This nostalgia series is at its best when digging out stuff about people who have faded from the public view rather than those, like most of the Dallas cast, who've remained in the spotlight.

Still, it was worth watching just to see Linda Gray put those Swellen lips into top gear to pout, bite and twirl them as she recalled her character's drunken days. Those lips deserve an Oscar of their own.

One problem for the After They Were Famous team was that the Dallas cast were one big, happy family. They had fun making the series, sensibly realising that it was impossible to take the story seriously. Out-takes, notably those showing pranks played by serial jokers Hagman and Patrick Duffy, demonstrated the hoot they had on set.

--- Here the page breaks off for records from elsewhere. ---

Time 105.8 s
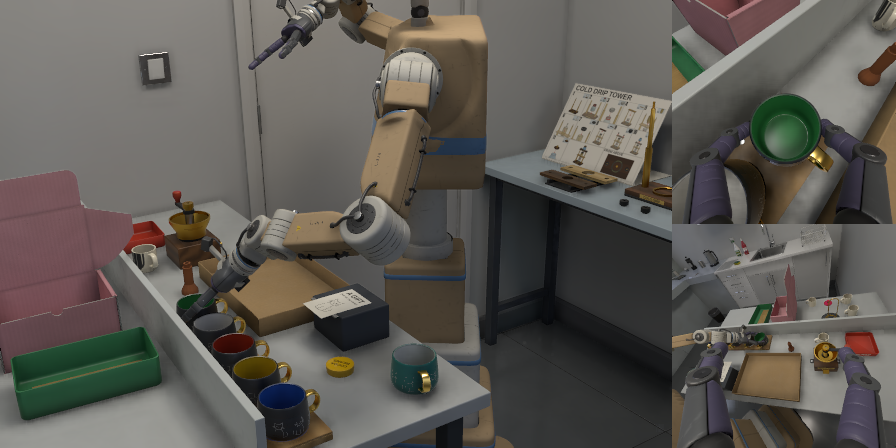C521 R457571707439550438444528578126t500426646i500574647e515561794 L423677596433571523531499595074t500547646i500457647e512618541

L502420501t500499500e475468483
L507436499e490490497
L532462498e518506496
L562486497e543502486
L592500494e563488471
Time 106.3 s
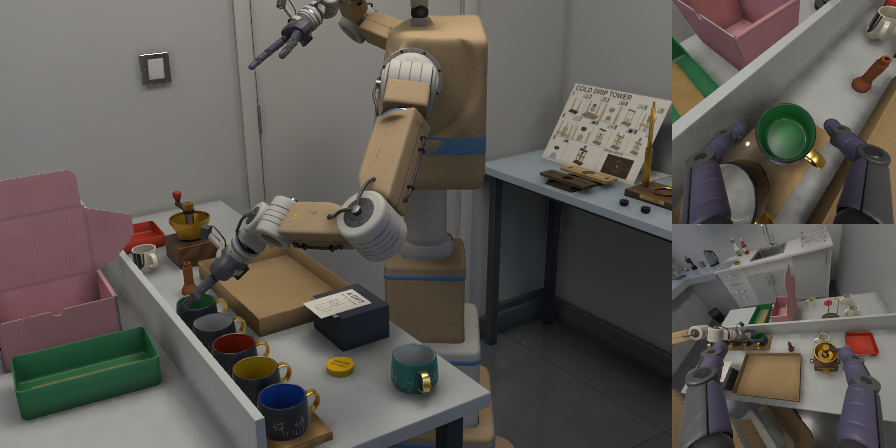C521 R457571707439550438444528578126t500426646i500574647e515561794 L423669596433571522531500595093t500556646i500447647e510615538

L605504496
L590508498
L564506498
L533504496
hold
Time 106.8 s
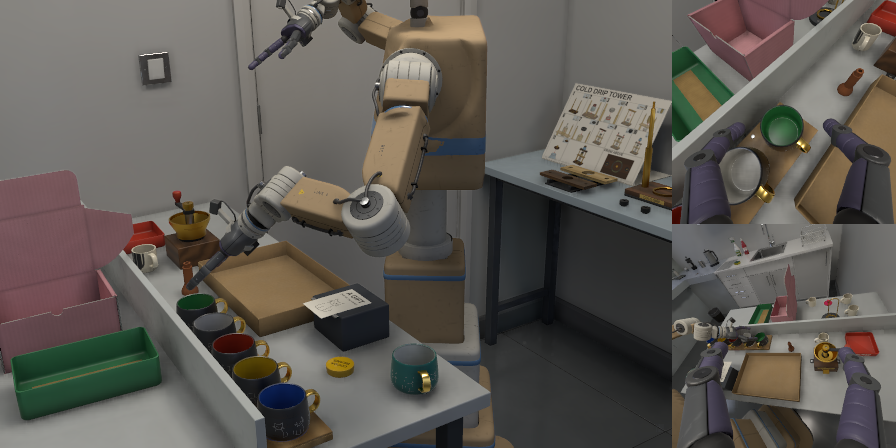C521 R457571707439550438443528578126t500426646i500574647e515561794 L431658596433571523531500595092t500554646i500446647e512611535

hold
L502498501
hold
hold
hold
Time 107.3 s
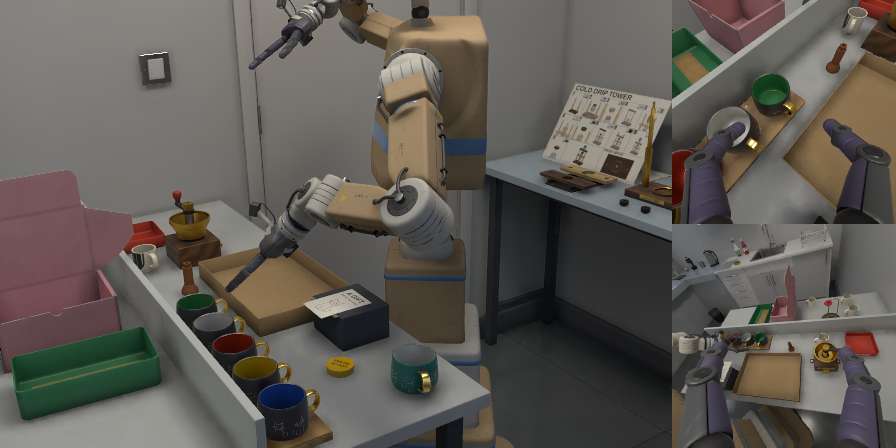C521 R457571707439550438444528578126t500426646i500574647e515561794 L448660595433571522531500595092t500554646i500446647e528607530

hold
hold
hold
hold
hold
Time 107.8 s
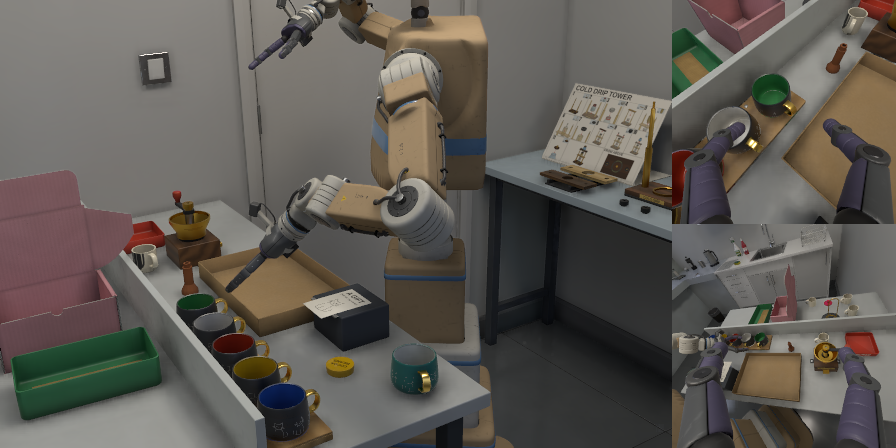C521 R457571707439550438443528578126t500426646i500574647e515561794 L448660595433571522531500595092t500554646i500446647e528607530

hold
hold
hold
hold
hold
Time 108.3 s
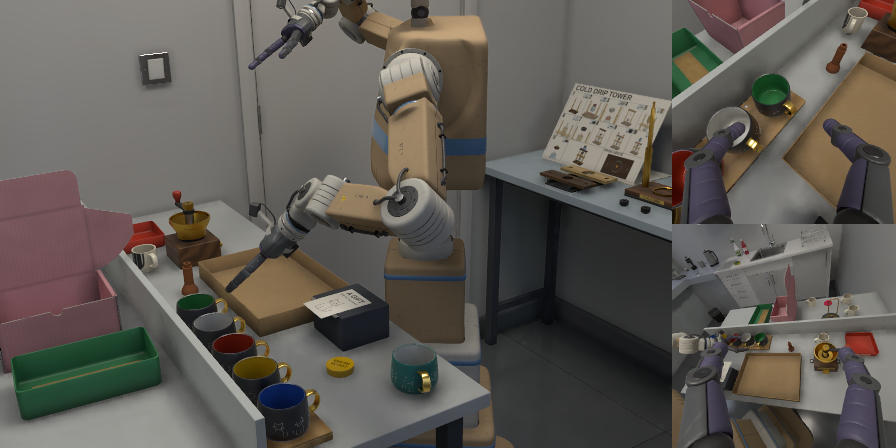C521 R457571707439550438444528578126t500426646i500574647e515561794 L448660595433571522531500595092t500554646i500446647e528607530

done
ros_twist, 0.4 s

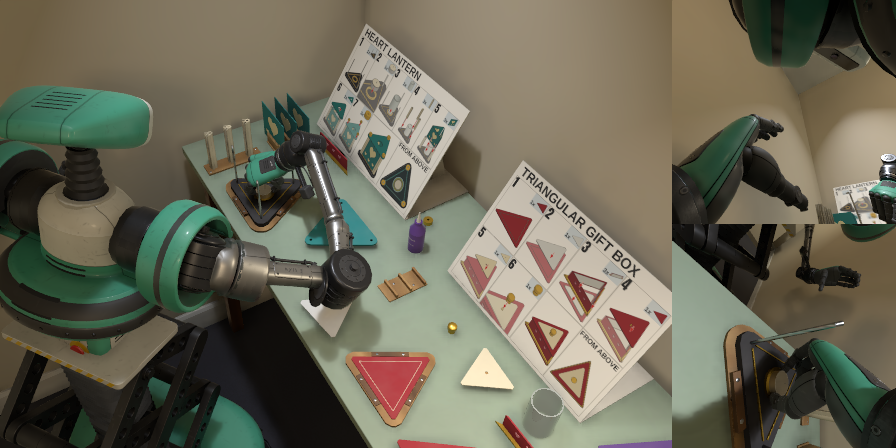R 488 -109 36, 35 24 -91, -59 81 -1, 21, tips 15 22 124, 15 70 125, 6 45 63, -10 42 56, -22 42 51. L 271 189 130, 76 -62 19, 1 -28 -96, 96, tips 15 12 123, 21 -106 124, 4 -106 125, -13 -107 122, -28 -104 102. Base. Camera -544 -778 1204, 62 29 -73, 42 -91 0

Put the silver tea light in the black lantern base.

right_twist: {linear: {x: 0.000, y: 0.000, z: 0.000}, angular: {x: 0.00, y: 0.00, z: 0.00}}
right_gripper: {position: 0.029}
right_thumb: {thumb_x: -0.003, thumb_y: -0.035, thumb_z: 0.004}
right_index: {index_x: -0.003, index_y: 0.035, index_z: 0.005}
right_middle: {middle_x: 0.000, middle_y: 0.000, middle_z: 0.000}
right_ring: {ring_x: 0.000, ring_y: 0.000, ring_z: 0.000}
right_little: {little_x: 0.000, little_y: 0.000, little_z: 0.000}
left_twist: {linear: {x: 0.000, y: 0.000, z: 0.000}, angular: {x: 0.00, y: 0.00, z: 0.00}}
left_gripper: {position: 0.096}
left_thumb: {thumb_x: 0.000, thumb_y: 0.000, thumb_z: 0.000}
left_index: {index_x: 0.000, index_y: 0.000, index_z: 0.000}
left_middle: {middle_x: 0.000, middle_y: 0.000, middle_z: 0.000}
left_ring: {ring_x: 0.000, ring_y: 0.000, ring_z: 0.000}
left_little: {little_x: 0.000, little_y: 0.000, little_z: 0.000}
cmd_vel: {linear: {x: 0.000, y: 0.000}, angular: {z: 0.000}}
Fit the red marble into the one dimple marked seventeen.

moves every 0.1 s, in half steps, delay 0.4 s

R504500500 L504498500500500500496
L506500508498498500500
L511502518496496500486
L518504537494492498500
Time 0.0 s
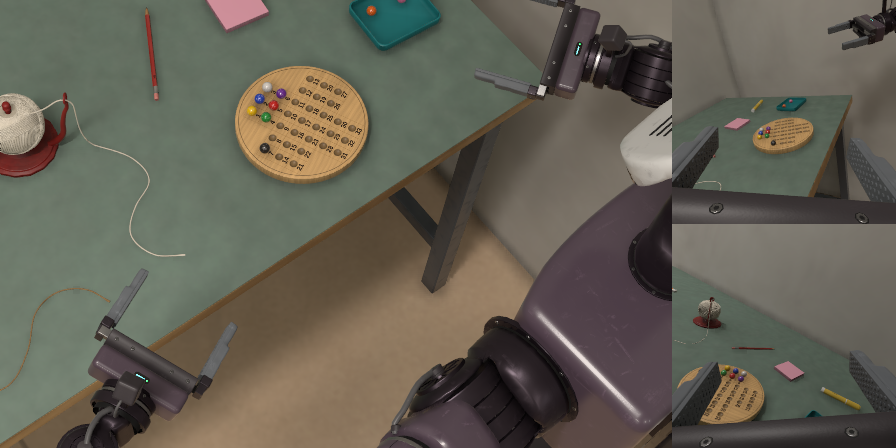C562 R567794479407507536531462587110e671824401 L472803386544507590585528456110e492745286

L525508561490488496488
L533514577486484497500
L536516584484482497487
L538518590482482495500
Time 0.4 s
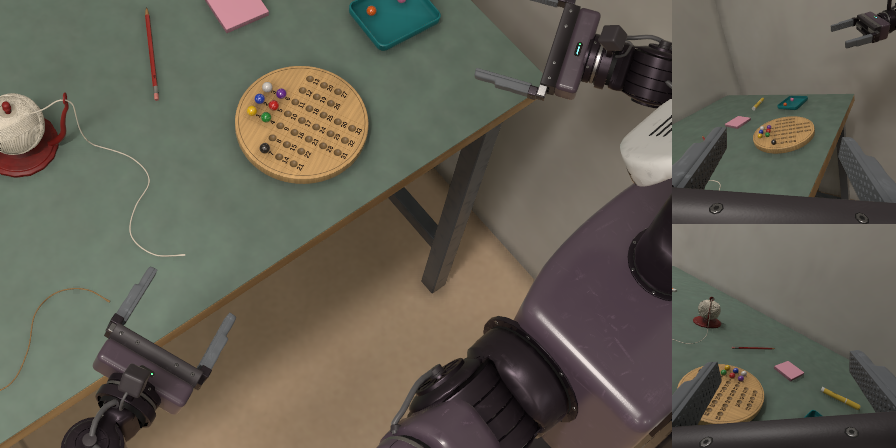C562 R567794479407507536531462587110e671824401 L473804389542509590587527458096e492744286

The Hagman dribble, in which he'd emit a drizzle of saliva from his mouth at deadly serious moments, was copied by others. Juvenile, maybe, but what you'd expect from an actor who arrived carrying saddlebags stuffed with bottles of champagne.

His drinking was legendary, downing four or five bottles of champagne a day, although he never got drunk or failed to be anything but professional on the set.

The price he eventually paid was almost dying before surgeons gave him a liver transplant. Today he works for Alcoholics Anonymous and organ donation organisations.

Tourists visiting Southfork ranch are surprised to find that the inside doesn't resemble what they saw on screen. That's because interiors were filmed on a Hollywood sound stage. Just as well because temperatures on location in Texas reached 126 degrees - which accounts for the picture of Linda Gray with a hairdryer stuffed down her blouse, trying to cool off.

The decline of Dallas was traced back to the return of Bobby Ewing. Killed in a car crash, he was discovered alive and well and wet in the shower a year later after actor Duffy was asked back to the series.

Even Principal, who played his wife, had no idea how he was being resurrected. She filmed a scene in which she opened a shower door. There was no one inside.

Duffy was filmed secretly in a shower for, the crew were told, a commercial. The two bits of film were put together and, lo and behold, Bobby lived.